6. Method according to claim 5, further comprising the
determination of at least one reference point in said at least one
active area of said at least one reference model, said comparison
step comprising a step of location of said at least one reference
point in said active area of said comparison model.
7. Method according to claim 1, wherein said comparison step
comprises a step of evaluation of the correlation of at least one
part of said at least one processed reference model and at least
one part of said at least one comparison model.
8. Method according to claim 1, wherein said comparison step
comprises a step of evaluation of the difference of at least one
part of said at least one processed reference model from at least
one part of said at least one comparison model.
9. Method according to claim 1, wherein said step of creation of
said reference model comprises a step of geometric transformation
of homographic type of a representation of said at least one
object.
10. Method according to claim 1, wherein said at least one
comparison model is determined according to said pose of said at
least one object, said step of extraction of said comparison model
comprising a step of geometric transformation of homographic type
of at least one part of said at least one image.
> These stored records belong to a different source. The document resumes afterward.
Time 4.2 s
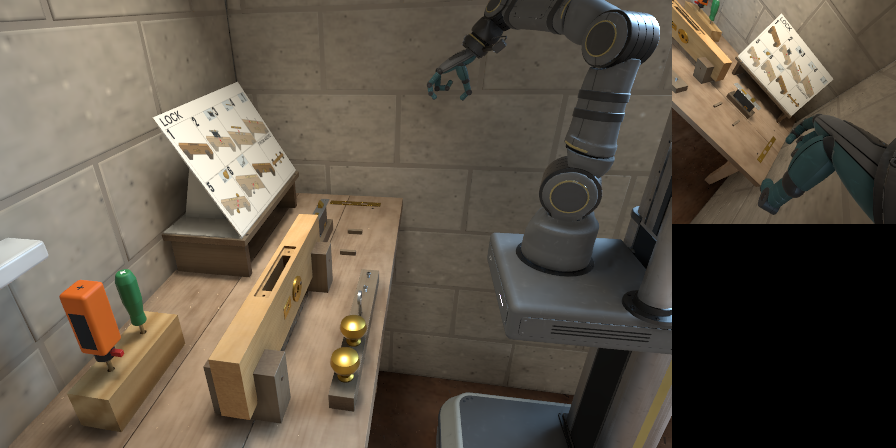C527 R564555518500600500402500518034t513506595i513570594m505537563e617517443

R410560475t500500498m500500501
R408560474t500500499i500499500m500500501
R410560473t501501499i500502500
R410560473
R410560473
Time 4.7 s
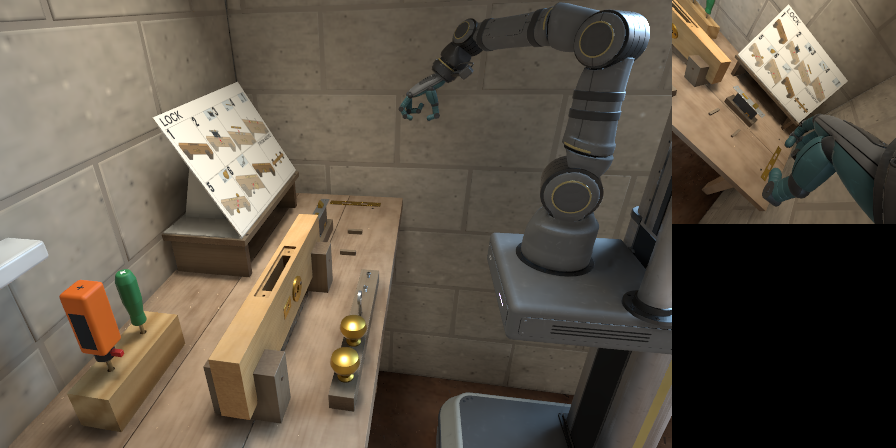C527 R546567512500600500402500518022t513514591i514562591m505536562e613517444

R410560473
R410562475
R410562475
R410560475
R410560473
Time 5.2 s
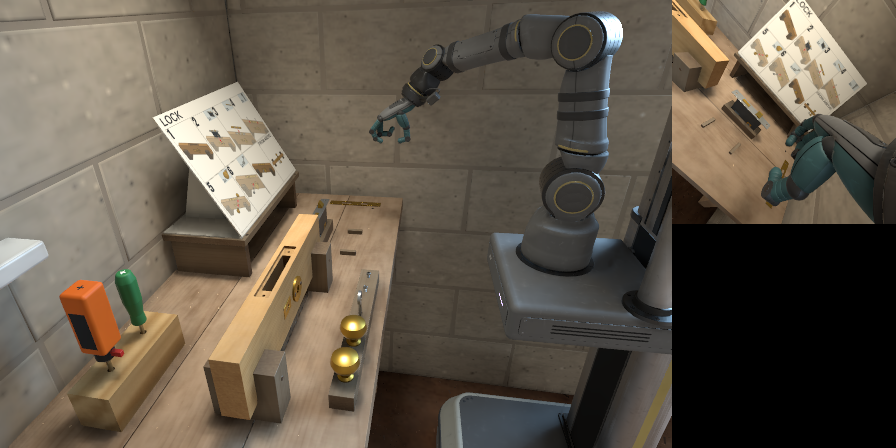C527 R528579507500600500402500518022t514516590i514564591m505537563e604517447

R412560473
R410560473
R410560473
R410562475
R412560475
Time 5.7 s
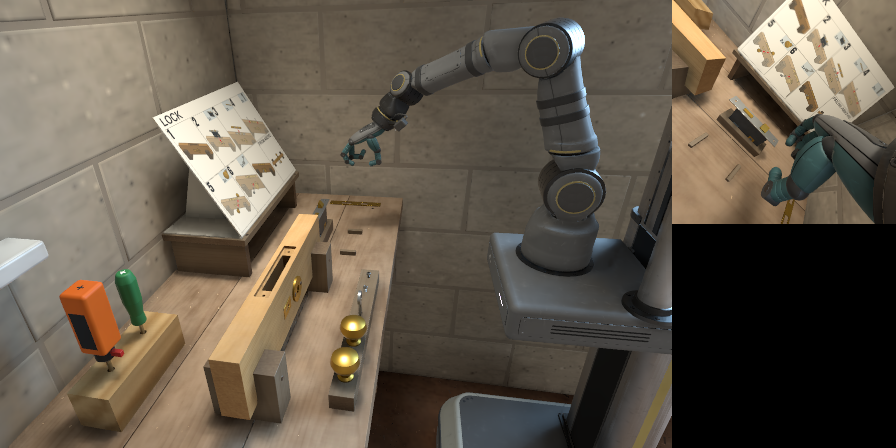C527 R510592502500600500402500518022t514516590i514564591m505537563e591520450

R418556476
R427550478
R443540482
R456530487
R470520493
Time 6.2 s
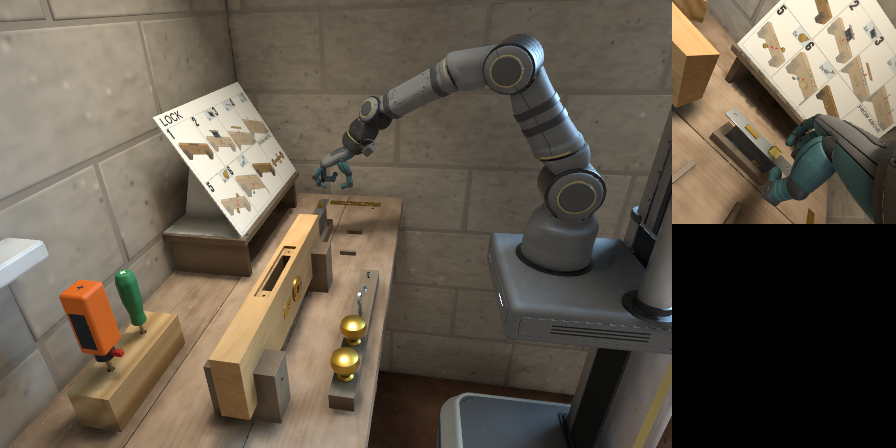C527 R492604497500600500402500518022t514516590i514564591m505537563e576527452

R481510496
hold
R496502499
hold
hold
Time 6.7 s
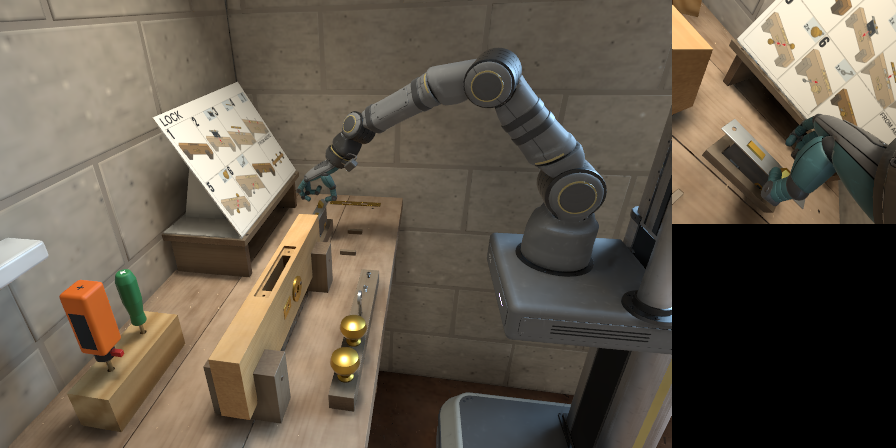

11. Method according to claim 1, wherein said step of creation of
said at least one reference model comprises a step of determination
of at least one Gaussian model representing the distribution of at
least one parameter of at least one element of said reference
model.
12. Method according to claim 11, wherein said comparison step
comprises a step of evaluation of a measurement of a distance
between at least one point of said comparison model corresponding
to said at least one point of said reference model and said
Gaussian model associated with said at least one point of said
reference model.
13. Method according to claim 1, wherein said reference model
comprises a three-dimensional geometric model and an associated
texture, the method further comprising a step of determination,
during said use phase, of a representation of said reference model
according to said pose of said at least one object and according to
said geometric model and said texture.
14. Method according to claim 1, further comprising a step of
activation of at least one action in response to said detection of
said at least one interaction.
15. Method according to claim 1, wherein said modification of the
appearance of said at least one object results from the presence of
an object, referred to as the second object, different from said at
least one object, between said at least one object and the source
of said at least one image.
16. Method according to claim 1, wherein said modification of the
appearance of said at least one object results from a modification
of said at least one object.
17. Computer program comprising instructions adapted to execute
each of the steps: in an initialization phase, creation of at least
one reference model associated with said at least one object;
processing of said at least one reference model; in a use phase:
determination of the pose of said at least one object in said at
least one image; extraction of at least one comparison model from
said at least one image according to said at least one object; and
comparison of said at least one processed reference model and said
at least one comparison model as a function of said determined pose
and detection of said at least one interaction in response to said
comparison step.
18. Computer program according to claim 17, further comprising
instructions adapted to execute each of the steps of definition of
at least one active area in said at least one reference model and
of determination of said at least one active area in said
comparison model during said use phase, said comparison step being
based on said active areas.
19. Computer program according to claim 17, further comprising
instructions adapted to execute the step of evaluation of the
correlation of at least one part of said at least one processed
reference model and at least one part of said at least one
comparison model.
20. Computer program according to claim 17, further comprising
instructions adapted to execute each of the steps of determination
of at least one Gaussian model representing the distribution of at
least one parameter of at least one element of said reference model
and of evaluation of a measurement of a distance between at least
one point of said comparison model corresponding to said at least
one point of said reference model and said Gaussian model
associated with said at least one point of said reference
model.
21. Computer program according to claim 17, further comprising
instructions adapted to execute the step of activation of at least
one action in response to said detection of said at least one
interaction.
22. Device comprising means adapted to execute each of the steps
of, in an initialization phase, creation of at least one reference
model associated with said at least one object; processing of said
at least one reference model; in a use phase: determination of the
pose of said at least one object in said at least one image;
extraction of at least one comparison model from said at least one
image according to said at least one object; and comparison of said
at least one processed reference model and said at least one
comparison model as a function of said determined pose and
detection of said at least one interaction in response to said
comparison step.
23. Device according to claim 22, further comprising means adapted
to execute each of the steps of definition of at least one active
area in said at least one reference model and of determination of
said at least one active area in said comparison model during said
use phase, said comparison step being based on said active
areas.
24. Device according to claim 22, further comprising means adapted
to execute the step of evaluation of the correlation of at least
one part of said at least one processed reference model and at
least one part of said at least one comparison model.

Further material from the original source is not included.